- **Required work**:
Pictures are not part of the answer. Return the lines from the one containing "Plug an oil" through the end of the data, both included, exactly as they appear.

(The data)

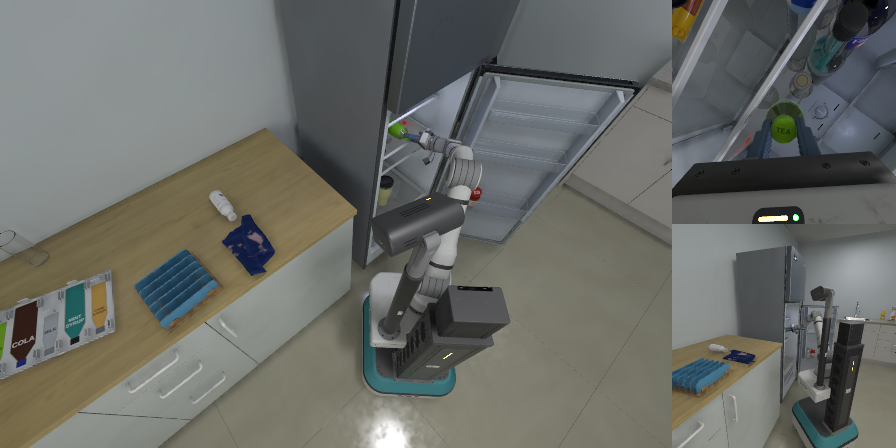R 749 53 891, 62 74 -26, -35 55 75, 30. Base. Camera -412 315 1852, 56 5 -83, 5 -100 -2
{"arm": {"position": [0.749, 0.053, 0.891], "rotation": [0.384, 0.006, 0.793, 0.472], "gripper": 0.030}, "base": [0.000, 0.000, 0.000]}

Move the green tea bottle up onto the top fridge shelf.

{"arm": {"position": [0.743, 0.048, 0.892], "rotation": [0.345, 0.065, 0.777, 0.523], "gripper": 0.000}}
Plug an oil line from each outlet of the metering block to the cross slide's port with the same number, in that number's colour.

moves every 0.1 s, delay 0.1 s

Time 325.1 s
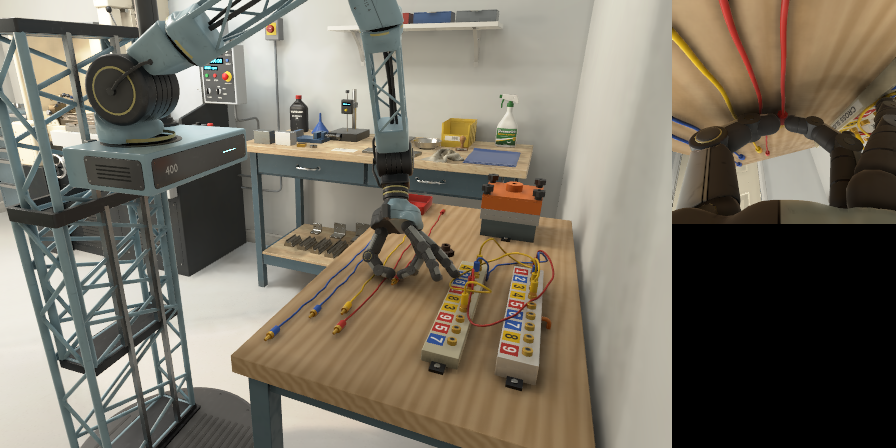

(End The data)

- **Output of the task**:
Plug an oil line from each outlet of the metering block to the cross slide's port with the same number, in that number's colour.

moves every 0.1 s, delay 0.1 s

Time 325.1 s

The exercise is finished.